Created in just three weeks in Italy in 1934 as Ernst’s native Germany marched to the thump of the Nazi drum, Une Semaine de Bonté is a very bizarre collection of 182 collages where humanity is mixed with mythology and the animal kingdom. There are ladies with serpent wings and gentlemen with lion heads. Many of the dramatic scenes display death, distress, bondage, nudity and violence – all twisted from the expected norms of death, distress, bondage, nudity and violence.

Surrealist art of Ernst Max
Une Semaine de Bonté
1963 Edition
Jean Jacques Pauvert, Paris

Une Semaine de Bonté was originally published as a series of five pamphlets with less than 1,000 copies of each printed. Now amazingly collectable, those original pamphlets have four-figure price-tags but Dover Publications has been printing an unabridged republication of the 1934 edition since 1976. New copies of this book, complete with the very informative publisher’s note explaining the method behind Ernst’s apparent madness, can be purchased for less than £15.
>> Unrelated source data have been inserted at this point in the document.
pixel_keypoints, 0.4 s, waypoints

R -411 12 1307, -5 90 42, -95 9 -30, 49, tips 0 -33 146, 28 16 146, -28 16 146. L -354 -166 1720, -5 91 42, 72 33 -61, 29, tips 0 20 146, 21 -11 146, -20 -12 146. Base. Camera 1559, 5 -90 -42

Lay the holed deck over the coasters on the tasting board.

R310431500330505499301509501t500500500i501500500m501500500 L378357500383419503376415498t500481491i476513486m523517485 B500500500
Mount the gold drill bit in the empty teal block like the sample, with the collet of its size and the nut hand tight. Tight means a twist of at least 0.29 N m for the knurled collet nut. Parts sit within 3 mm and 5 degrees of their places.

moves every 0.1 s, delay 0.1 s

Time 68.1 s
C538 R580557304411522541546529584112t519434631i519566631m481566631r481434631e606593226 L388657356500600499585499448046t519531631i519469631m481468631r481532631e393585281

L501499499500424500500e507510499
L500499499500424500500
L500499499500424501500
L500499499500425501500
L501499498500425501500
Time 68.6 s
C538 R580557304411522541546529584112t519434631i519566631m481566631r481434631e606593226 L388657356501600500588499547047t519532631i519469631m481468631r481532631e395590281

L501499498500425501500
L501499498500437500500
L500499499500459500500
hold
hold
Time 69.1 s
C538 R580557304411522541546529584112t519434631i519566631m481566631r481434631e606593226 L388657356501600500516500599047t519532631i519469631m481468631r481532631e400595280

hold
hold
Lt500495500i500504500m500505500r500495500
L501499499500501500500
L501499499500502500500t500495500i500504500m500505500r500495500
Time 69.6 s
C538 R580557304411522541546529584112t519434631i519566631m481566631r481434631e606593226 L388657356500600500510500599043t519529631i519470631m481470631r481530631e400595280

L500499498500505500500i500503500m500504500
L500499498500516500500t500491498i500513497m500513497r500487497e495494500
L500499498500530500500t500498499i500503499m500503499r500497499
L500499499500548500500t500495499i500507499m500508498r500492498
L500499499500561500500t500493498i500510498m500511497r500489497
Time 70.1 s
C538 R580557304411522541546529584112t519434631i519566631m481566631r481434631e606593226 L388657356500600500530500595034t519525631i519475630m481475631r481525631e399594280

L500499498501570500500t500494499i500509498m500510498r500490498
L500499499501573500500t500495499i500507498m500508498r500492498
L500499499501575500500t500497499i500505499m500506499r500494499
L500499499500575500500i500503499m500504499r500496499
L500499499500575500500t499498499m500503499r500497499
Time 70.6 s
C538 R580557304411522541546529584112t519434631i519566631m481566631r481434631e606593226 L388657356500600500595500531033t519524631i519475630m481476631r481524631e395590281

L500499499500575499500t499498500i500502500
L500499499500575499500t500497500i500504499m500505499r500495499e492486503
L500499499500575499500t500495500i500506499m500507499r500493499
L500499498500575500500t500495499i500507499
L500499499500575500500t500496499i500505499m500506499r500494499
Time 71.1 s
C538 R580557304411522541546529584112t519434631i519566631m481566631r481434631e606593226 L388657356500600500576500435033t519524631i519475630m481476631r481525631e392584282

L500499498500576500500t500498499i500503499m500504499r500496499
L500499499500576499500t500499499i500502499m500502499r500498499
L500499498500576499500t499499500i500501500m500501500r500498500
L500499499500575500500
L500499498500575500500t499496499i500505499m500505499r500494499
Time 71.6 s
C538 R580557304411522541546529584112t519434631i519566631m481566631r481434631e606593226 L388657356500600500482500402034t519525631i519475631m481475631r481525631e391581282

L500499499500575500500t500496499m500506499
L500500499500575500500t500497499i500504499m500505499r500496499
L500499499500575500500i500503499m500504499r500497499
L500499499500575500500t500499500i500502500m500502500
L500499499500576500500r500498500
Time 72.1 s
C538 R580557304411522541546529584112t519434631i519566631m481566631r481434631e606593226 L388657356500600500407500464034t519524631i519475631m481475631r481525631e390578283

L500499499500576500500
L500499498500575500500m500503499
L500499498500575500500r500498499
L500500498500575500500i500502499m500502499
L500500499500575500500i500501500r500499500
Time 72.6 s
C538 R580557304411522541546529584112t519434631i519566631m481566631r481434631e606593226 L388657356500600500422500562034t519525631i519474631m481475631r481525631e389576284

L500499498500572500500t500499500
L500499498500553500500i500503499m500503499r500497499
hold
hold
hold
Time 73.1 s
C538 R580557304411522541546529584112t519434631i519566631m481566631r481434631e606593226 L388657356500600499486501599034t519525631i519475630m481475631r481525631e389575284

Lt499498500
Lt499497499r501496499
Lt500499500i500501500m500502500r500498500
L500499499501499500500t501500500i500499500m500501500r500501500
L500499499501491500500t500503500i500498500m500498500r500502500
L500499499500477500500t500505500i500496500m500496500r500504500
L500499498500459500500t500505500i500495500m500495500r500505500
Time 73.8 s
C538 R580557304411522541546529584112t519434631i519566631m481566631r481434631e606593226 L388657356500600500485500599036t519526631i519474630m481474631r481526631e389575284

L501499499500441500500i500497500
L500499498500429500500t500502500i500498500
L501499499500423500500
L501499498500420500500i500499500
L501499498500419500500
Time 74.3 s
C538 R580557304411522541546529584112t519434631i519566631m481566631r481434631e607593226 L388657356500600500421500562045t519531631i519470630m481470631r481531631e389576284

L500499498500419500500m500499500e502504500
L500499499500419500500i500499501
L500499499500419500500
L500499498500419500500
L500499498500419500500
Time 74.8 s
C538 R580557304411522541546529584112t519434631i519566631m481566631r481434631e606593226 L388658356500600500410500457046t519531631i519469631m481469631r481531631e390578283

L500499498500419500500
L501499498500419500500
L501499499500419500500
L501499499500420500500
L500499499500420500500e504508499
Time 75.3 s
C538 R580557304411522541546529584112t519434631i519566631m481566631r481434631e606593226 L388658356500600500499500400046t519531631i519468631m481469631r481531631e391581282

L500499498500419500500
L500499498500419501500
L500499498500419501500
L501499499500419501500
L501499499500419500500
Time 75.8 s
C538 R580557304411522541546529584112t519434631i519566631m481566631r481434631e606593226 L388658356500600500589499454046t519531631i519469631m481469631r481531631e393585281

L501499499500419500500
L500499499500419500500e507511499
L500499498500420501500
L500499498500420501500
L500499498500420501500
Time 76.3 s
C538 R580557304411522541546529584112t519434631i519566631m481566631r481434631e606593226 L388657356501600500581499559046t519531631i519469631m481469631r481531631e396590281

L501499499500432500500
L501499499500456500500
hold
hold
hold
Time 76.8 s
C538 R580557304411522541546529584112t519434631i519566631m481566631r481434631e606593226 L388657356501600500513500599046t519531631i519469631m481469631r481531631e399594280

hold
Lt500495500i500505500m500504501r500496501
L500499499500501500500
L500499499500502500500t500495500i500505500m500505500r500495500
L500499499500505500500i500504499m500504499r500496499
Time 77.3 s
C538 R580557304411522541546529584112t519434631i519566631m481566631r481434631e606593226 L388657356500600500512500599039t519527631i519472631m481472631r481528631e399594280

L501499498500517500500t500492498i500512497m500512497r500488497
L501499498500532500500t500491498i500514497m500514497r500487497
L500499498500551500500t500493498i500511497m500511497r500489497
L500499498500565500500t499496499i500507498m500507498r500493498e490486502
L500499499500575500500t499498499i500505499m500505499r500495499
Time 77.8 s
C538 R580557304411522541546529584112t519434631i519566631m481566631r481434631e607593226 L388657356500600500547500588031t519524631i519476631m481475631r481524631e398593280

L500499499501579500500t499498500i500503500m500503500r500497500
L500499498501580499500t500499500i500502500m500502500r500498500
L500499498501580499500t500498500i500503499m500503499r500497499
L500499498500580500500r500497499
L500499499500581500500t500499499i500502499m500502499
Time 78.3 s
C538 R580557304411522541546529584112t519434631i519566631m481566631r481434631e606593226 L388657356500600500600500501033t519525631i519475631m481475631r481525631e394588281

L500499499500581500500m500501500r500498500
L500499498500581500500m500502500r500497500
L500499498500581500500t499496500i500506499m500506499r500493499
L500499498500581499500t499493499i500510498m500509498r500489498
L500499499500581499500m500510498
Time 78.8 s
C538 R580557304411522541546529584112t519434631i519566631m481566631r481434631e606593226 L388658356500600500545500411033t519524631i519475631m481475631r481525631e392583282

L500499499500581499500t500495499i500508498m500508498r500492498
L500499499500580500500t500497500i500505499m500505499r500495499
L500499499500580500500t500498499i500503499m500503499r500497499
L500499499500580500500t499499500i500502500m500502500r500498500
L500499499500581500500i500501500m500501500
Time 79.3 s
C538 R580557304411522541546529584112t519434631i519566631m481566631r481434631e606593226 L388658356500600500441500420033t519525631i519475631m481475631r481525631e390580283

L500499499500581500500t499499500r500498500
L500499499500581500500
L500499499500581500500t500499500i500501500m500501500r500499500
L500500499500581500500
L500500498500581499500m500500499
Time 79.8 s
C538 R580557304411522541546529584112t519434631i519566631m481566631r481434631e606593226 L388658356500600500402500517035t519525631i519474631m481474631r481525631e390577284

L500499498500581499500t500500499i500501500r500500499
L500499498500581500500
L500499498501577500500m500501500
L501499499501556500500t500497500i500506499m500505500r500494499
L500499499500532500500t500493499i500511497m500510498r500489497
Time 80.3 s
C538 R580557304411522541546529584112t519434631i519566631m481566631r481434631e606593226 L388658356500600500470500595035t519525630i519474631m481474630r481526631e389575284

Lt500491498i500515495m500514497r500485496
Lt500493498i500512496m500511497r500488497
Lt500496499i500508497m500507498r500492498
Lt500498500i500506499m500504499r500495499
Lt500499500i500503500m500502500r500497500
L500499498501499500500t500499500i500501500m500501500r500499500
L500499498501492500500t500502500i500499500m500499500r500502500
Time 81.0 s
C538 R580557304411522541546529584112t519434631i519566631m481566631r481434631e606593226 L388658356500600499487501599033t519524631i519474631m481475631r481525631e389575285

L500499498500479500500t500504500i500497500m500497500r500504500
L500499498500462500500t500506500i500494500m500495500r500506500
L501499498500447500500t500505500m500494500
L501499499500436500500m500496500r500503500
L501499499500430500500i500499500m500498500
Born near Cologne, Ernst is the greatest exponent of the surreal collage. He selected images from existing catalogues and pulp novels, and then turned them into a series of lurid and exotic dreams and fantasies – serpents in the living room, aristocrats with the head of a lion, floods inside houses, murderous mutants, and dozens of bared breasts. Perhaps the strongest theme is birds, which fascinated Ernst throughout his career.

Une Semaine de BontéUne Semaine de Bonté has seven sections for each day of the week and each one illustrates one of Ernst’s seven deadly elements, including water and fire.

The German’s art was vital in the development of the Dada Movement and surrealism in general following the Great War. However, Ernst’s devotion to the weird and wonderful didn’t fit in with Nazi ideology and the artist, who had fought for Germany in World War I, fled to America before the outbreak of World War II. Along with fellow Europeans Marcel Duchamp and Marc Chagall, he helped develop abstract expressionism while living in the US. Ernst’s La Femme 100 Têtes (The Woman With One Hundred Heads) from 1929 is also worth a look for fans of surrealism.